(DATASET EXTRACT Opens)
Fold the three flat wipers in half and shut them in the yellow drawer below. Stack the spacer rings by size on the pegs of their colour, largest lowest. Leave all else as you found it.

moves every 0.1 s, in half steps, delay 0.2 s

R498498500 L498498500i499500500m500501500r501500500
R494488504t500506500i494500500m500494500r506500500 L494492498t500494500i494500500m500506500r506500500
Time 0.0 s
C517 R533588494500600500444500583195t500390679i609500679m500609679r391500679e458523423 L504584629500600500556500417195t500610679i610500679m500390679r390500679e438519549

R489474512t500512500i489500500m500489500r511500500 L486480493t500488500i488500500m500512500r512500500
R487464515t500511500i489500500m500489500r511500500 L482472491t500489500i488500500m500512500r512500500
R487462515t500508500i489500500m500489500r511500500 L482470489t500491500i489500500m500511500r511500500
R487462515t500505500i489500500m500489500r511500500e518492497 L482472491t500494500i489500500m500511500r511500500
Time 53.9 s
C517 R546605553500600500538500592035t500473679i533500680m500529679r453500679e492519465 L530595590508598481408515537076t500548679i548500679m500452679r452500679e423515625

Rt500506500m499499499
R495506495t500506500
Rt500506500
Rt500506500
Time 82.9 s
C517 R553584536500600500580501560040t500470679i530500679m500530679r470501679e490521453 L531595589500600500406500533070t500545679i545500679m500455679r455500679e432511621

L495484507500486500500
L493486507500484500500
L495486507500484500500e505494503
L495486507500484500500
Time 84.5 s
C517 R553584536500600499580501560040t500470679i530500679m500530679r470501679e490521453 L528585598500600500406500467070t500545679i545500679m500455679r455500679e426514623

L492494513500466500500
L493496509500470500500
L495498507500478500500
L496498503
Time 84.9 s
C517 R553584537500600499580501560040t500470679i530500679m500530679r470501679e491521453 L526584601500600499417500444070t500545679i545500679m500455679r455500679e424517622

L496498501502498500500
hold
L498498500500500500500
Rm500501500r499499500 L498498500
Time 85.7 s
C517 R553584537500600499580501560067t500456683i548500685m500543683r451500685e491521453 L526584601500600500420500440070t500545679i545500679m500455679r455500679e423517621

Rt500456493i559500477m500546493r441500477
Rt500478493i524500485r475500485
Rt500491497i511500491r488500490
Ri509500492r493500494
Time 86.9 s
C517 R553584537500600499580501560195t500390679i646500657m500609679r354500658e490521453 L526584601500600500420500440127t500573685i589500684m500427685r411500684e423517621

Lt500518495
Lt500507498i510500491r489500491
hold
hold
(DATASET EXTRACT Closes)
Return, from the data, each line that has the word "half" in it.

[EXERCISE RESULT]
Fold the three flat wipers in half and shut them in the yellow drawer below. Stack the spacer rings by size on the pegs of their colour, largest lowest. Leave all else as you found it.
moves every 0.1 s, in half steps, delay 0.2 s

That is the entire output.